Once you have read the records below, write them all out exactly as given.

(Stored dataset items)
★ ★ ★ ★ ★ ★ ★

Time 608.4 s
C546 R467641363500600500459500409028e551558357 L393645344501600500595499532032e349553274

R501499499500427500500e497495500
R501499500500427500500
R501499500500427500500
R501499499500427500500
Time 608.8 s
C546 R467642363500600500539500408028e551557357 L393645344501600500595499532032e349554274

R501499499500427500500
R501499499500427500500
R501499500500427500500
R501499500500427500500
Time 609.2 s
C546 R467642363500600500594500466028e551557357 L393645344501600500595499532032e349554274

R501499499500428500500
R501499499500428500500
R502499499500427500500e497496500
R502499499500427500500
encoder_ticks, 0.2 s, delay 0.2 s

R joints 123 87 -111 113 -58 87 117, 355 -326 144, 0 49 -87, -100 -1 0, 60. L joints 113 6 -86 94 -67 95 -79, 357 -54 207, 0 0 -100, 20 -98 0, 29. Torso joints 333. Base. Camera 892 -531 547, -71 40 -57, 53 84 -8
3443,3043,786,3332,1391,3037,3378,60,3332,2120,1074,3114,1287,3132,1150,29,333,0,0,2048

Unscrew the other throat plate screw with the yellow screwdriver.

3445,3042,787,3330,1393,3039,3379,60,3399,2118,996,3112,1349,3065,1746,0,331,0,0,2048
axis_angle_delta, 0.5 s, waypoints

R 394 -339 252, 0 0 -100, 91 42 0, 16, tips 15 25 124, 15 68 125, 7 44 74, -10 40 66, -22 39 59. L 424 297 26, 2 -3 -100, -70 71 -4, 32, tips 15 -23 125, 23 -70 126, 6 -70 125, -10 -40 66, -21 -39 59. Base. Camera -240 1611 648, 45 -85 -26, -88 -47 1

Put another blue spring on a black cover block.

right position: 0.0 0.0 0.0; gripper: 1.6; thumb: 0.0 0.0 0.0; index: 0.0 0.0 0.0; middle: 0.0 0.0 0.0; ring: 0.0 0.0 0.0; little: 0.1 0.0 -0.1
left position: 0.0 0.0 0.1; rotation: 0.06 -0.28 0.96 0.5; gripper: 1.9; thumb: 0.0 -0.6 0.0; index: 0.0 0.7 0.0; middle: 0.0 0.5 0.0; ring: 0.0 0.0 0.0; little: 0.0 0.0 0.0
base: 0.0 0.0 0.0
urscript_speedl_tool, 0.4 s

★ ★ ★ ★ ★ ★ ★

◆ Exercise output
Time 608.4 s
C546 R467641363500600500459500409028e551558357 L393645344501600500595499532032e349553274

R501499499500427500500e497495500
R501499500500427500500
R501499500500427500500
R501499499500427500500
Time 608.8 s
C546 R467642363500600500539500408028e551557357 L393645344501600500595499532032e349554274

R501499499500427500500
R501499499500427500500
R501499500500427500500
R501499500500427500500
Time 609.2 s
C546 R467642363500600500594500466028e551557357 L393645344501600500595499532032e349554274

R501499499500428500500
R501499499500428500500
R502499499500427500500e497496500
R502499499500427500500
encoder_ticks, 0.2 s, delay 0.2 s

R joints 123 87 -111 113 -58 87 117, 355 -326 144, 0 49 -87, -100 -1 0, 60. L joints 113 6 -86 94 -67 95 -79, 357 -54 207, 0 0 -100, 20 -98 0, 29. Torso joints 333. Base. Camera 892 -531 547, -71 40 -57, 53 84 -8
3443,3043,786,3332,1391,3037,3378,60,3332,2120,1074,3114,1287,3132,1150,29,333,0,0,2048

Unscrew the other throat plate screw with the yellow screwdriver.

3445,3042,787,3330,1393,3039,3379,60,3399,2118,996,3112,1349,3065,1746,0,331,0,0,2048
axis_angle_delta, 0.5 s, waypoints

R 394 -339 252, 0 0 -100, 91 42 0, 16, tips 15 25 124, 15 68 125, 7 44 74, -10 40 66, -22 39 59. L 424 297 26, 2 -3 -100, -70 71 -4, 32, tips 15 -23 125, 23 -70 126, 6 -70 125, -10 -40 66, -21 -39 59. Base. Camera -240 1611 648, 45 -85 -26, -88 -47 1

Put another blue spring on a black cover block.

right position: 0.0 0.0 0.0; gripper: 1.6; thumb: 0.0 0.0 0.0; index: 0.0 0.0 0.0; middle: 0.0 0.0 0.0; ring: 0.0 0.0 0.0; little: 0.1 0.0 -0.1
left position: 0.0 0.0 0.1; rotation: 0.06 -0.28 0.96 0.5; gripper: 1.9; thumb: 0.0 -0.6 0.0; index: 0.0 0.7 0.0; middle: 0.0 0.5 0.0; ring: 0.0 0.0 0.0; little: 0.0 0.0 0.0
base: 0.0 0.0 0.0
urscript_speedl_tool, 0.4 s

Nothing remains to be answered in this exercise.